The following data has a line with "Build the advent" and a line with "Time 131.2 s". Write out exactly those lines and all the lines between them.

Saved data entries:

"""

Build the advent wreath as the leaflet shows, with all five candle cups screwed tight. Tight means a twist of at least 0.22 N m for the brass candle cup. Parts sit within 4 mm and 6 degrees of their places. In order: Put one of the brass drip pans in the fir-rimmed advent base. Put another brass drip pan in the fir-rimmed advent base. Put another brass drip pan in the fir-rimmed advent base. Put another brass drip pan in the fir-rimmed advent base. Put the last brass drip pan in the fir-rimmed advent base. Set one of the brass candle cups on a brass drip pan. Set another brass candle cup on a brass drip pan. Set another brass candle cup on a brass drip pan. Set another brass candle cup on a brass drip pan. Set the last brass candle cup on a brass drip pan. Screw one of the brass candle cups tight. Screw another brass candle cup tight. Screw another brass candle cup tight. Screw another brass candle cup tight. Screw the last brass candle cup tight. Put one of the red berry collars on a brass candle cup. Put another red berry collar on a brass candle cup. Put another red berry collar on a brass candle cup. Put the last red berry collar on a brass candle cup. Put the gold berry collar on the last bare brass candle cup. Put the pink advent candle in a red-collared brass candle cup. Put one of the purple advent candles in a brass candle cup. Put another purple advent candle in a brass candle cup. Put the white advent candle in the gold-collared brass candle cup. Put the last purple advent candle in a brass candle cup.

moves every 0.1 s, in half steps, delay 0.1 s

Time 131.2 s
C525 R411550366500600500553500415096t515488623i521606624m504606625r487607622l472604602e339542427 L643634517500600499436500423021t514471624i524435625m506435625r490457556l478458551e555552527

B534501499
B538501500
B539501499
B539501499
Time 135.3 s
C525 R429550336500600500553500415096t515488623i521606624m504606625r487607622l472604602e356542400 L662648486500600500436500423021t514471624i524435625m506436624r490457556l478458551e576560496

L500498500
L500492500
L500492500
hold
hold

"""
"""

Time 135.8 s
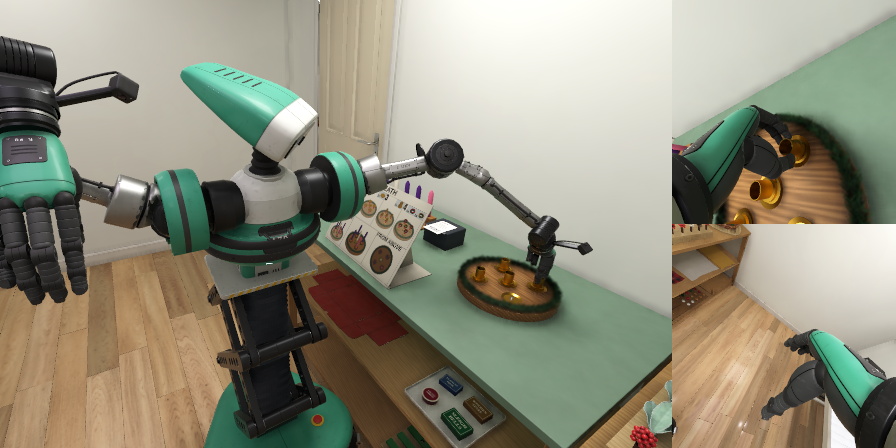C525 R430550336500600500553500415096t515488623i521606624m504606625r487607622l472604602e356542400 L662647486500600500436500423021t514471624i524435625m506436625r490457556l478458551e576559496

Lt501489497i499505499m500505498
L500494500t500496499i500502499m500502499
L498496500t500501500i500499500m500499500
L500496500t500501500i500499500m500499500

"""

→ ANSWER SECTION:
Build the advent wreath as the leaflet shows, with all five candle cups screwed tight. Tight means a twist of at least 0.22 N m for the brass candle cup. Parts sit within 4 mm and 6 degrees of their places. In order: Put one of the brass drip pans in the fir-rimmed advent base. Put another brass drip pan in the fir-rimmed advent base. Put another brass drip pan in the fir-rimmed advent base. Put another brass drip pan in the fir-rimmed advent base. Put the last brass drip pan in the fir-rimmed advent base. Set one of the brass candle cups on a brass drip pan. Set another brass candle cup on a brass drip pan. Set another brass candle cup on a brass drip pan. Set another brass candle cup on a brass drip pan. Set the last brass candle cup on a brass drip pan. Screw one of the brass candle cups tight. Screw another brass candle cup tight. Screw another brass candle cup tight. Screw another brass candle cup tight. Screw the last brass candle cup tight. Put one of the red berry collars on a brass candle cup. Put another red berry collar on a brass candle cup. Put another red berry collar on a brass candle cup. Put the last red berry collar on a brass candle cup. Put the gold berry collar on the last bare brass candle cup. Put the pink advent candle in a red-collared brass candle cup. Put one of the purple advent candles in a brass candle cup. Put another purple advent candle in a brass candle cup. Put the white advent candle in the gold-collared brass candle cup. Put the last purple advent candle in a brass candle cup.

moves every 0.1 s, in half steps, delay 0.1 s

Time 131.2 s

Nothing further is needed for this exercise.